Montoyo revealed that, as part of their spring player meetings Wednesday, he and GM Ross Atkins told Guerrero to “become a Gold Glover first baseman,” adding that he’d get some reps at third base and they’d see how it goes.

A reasonable question to ask is why bother, given that, to improve the club’s overall defence, it may make more sense to have Guerrero be the jack of one defensive trade than risk him being the master of none he was last year.

But the Blue Jays, as you might have noticed, love their versatility and Montoyo made a fair point when he said, “you can only play nine guys, I want to have options because there are a lot of guys who deserve to play.”

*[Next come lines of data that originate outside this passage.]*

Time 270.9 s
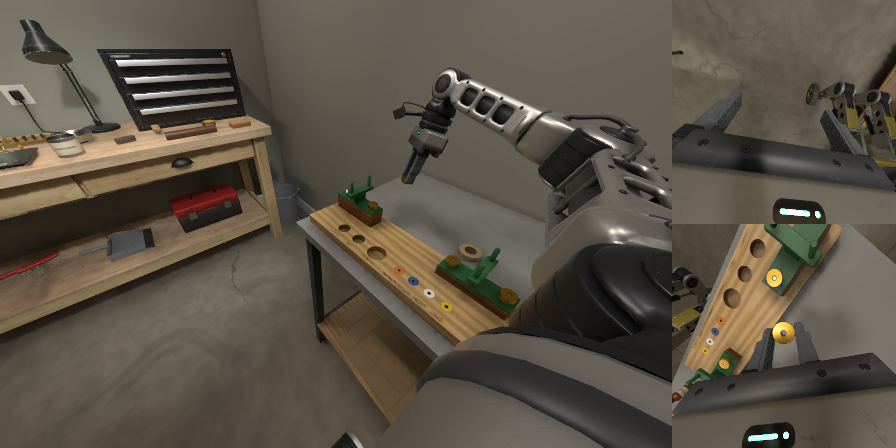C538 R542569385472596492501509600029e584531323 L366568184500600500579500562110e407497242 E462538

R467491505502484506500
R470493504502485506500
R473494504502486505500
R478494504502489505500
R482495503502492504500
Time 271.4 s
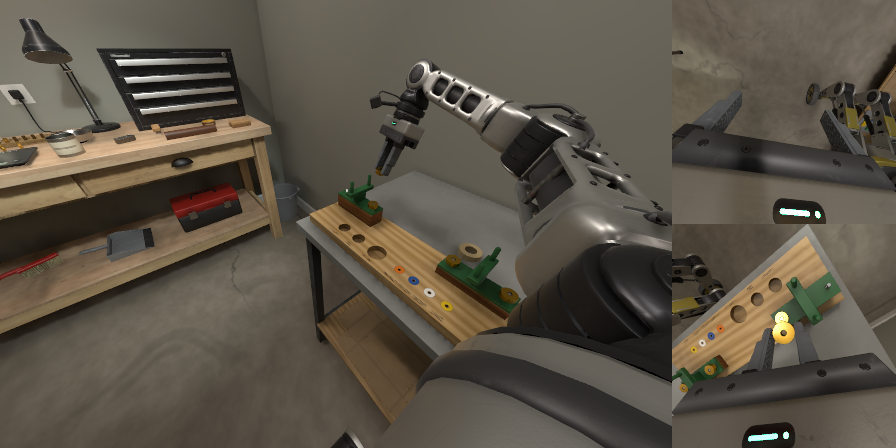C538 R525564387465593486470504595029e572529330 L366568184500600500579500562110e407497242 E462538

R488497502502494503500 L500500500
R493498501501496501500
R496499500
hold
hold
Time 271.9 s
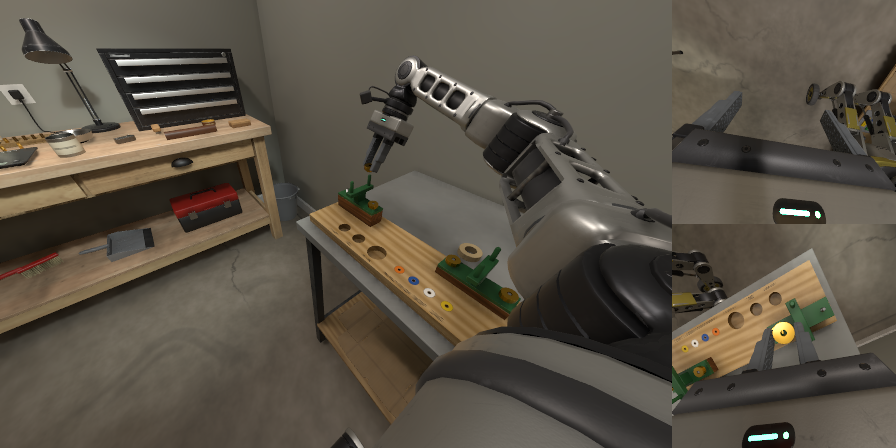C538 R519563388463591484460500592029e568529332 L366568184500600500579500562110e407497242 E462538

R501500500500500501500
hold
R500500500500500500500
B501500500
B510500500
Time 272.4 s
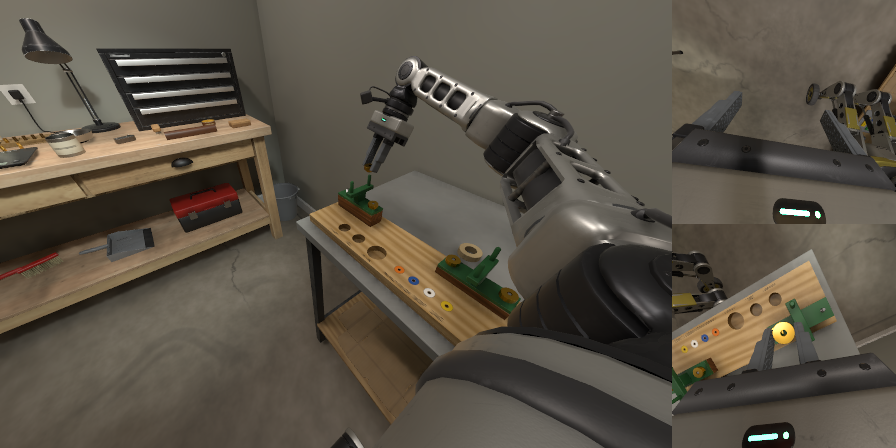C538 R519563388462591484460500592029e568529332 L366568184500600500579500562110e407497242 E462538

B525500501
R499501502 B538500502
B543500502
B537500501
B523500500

“My first baseman is Vlad Guerrero and my third baseman is Cavan Biggio,” added Montoyo. “But if we’re facing a tough lefty and I’m looking to get Biggio a day off, then Vladdy can play third, Gurriel can come to first. I’ve got more options like that. And that’s the whole point of these guys getting reps in a lot of different spots. But I want Vlad to become the best third baseman he can become and Biggio the best third baseman he can become, and the only way they can do that is getting many reps in those spots.”

That Guerrero is ready for them is only part of story. The change in mentality that got him there is what really matters, and as long as it’s a lasting one, few off-season developments will have as lasting an impact on the Blue Jays.

“I prepared myself mentally, regardless,” Guerrero said of his defensive positioning. “If I'm going to play third base, I've got to get better, so I'll be ready. If I'm going to play first base, I know I've got to go out there and get better. That's the way I prepared for this year. I know I'm going to have my shots. I'm going to play third. I'm going to play first. I've got to keep working very, very hard every day on those two positions.”